Tutto questo è legato anche – e forse soprattutto – al ruolo assunto in economia dalla scienza e dall’innovazione tecnologica che si fonda sulla scienza. Da almeno due decenni la nuova dimensione assegnata alla ricerca scientifica e allo sviluppo tecnologico (R&S) in gran parte del pianeta accompagna il cambiamento dell’economia globale. Per incrementare la crescita e la competitività dei loro paesi, molti governi favoriscono lo sviluppo della knowledge-intensive economy con generosi incentivi alla ricerca scientifica e allo sviluppo tecnologico, prima e oltre che con nuove regole, con lo sviluppo di infrastrutture, con estensione dell’accesso all’alta formazione. Il risultato di queste politiche è stato lo sviluppo di un’economia di mercato sempre più fondata sulla conoscenza.

Sono almeno tre i grandi fattori del cambiamento in atto nella science-intensive economy.

 

Il mondo investe sempre di più in ricerca

Negli ultimi 15 anni gli investimenti globali in R&S sono più che triplicati, al netto dell’inflazione, passando da poco più di 350 miliardi di dollari nel 1990 agli oltre 1.100 miliardi di dollari (1.124 secondo gli analisti del R&D Magazine) del 2007: una cifra mai spesa prima, superiore del 7,1% rispetto al 2006 e ormai pari al 2,1% della ricchezza mondiale.

Questo dato non ha solo un significato statistico. Indica che il mondo “crede” sempre più nella ricerca scientifica e tecnologica: la crescita degli investimenti in R&S è stata, infatti, superiore alla crescita della ricchezza mondiale, mentre il Pil del pianeta tra il 1990 al 2007 è “solo” raddoppiato.

La spesa mondiale in R&S è ormai un dato macroeconomico. Che sfronda di ogni enfasi retorica il concetto di società della conoscenza e indica che quasi tutto il mondo ormai punta in concreto molte delle sue carte per lo sviluppo sulla knowledge-based economy, sull’economia fondata sulla conoscenza.

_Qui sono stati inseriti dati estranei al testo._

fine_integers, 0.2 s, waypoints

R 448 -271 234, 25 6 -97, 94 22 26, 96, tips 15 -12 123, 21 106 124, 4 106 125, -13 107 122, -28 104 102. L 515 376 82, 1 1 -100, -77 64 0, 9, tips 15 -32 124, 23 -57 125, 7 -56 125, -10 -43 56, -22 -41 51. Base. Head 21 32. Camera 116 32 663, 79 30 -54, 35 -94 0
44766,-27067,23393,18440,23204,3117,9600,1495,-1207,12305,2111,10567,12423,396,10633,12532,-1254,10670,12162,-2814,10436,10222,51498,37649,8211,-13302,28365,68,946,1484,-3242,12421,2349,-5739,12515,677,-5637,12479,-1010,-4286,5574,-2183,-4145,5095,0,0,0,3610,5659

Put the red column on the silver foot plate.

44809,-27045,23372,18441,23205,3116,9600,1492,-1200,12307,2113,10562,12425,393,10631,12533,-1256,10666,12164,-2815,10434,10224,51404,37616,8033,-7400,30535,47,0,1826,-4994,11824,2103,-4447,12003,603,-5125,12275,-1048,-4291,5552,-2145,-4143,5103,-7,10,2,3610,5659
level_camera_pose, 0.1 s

Lungi da noi ogni trionfalismo. Il processo, come vedremo, è segnato da profonde distorsioni. Produce nuova disuguaglianza, elude straordinarie occasioni di sviluppo umano, è ecologicamente non sostenibile. È esposto a crisi – spesso di origine finanziaria e speculativa – profonde e pericolose. Possiamo e dobbiamo discutere sulla qualità di questo sviluppo fondato sulla conoscenza. Ma sull’esistenza del processo in sé non possiamo dubitare. Dobbiamo semplicemente prenderne atto.

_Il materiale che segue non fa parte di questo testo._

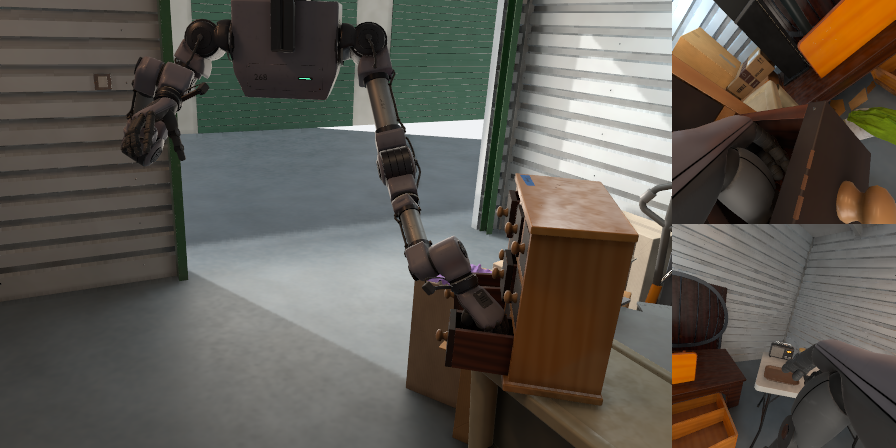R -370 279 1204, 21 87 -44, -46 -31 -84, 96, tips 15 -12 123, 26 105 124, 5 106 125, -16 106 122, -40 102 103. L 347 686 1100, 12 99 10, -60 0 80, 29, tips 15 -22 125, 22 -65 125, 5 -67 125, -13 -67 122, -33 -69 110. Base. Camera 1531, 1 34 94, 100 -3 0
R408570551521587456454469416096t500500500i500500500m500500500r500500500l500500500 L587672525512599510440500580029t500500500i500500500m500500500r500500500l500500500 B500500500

Così come dobbiamo prendere atto che l’Italia è tra i pochissimi paesi a economia avanzata che, negli ultimi quindici anni, non ha partecipato a questo processo. Nel nostro paese gli investimenti in R&S non sono affatto aumentati in questi ultimi venti anni – non con la medesima rapidità e imponenza registrata altrove, almeno. Gli effetti economici (ma anche sociali, culturali ed ecologici) di questa ennesima ”anomalia italiana” sono sotto gli occhi di tutti.

 

Crescono gli investimenti privati

Il secondo dato strutturale è che gli investimenti in R&S delle imprese private sono aumentati a un ritmo molto più sostenuto degli investimenti pubblici. Negli Stati Uniti, ormai, per ogni dollaro investito in ricerca dal governo federale, ve ne sono due investiti da aziende private. Negli anni ’60 il rapporto era specularmene ribaltato, per ogni due dollari investiti dal governo federale ve ne era uno solo investito dalle aziende private.

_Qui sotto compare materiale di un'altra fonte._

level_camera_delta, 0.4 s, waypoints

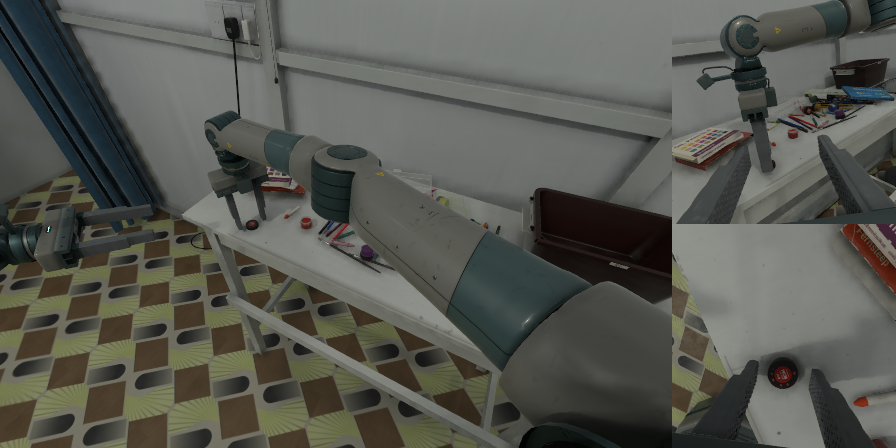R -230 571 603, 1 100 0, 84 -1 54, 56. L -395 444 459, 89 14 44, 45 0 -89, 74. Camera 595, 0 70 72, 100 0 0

È interessante ricordare come il punto di svolta sia stato l’anno 1980, quando, per la prima volta nel dopoguerra, gli investimenti privati americani in R&S hanno eguagliato quelli dello stato federale. Non si è trattato di un caso. Il 1980, infatti, è stato l’anno in cui l’US Patent and Trademark Office (PTO), dopo nove anni di riflessione, ha concesso al signor Ananda Mohan Chakrabarty, biologo in forze alla General Electric, il brevetto a protezione della proprietà intellettuale su un organismo vivente (un batterio geneticamente modificato); è stato l’anno in cui la Corte Suprema, su richiesta della Stanford University, ha riconosciuto il diritto di protezione intellettuale sulla tecnica cosiddetta di clonazione del Dna ricombinante messa a punto da Stanley Cohen e Herbert Boyer nel 1973; ed è stato, soprattutto, l’anno in cui il Congresso ha promulgato il Bayh-Dole Act, una legge che incoraggia anche i centri di ricerca pubblici a brevettare le loro invenzioni per ottenere royalties con cui finanziare ulteriori ricerche. Secondo alcuni, il 1980 è stato l’anno in cui gli Stati Uniti – al culmine di una crisi delle loro imprese manifatturiere incapaci di tenere il passo della competizione con quelle della potenza economica emergente Giappone – hanno puntato definitivamente sul valore strategico di una nuova economia di mercato, fondata sullo scambio di beni ad altissimo tasso di conoscenza aggiunta, soprattutto nel campo delle ICT (information and communication technologies) e delle biotecnologie.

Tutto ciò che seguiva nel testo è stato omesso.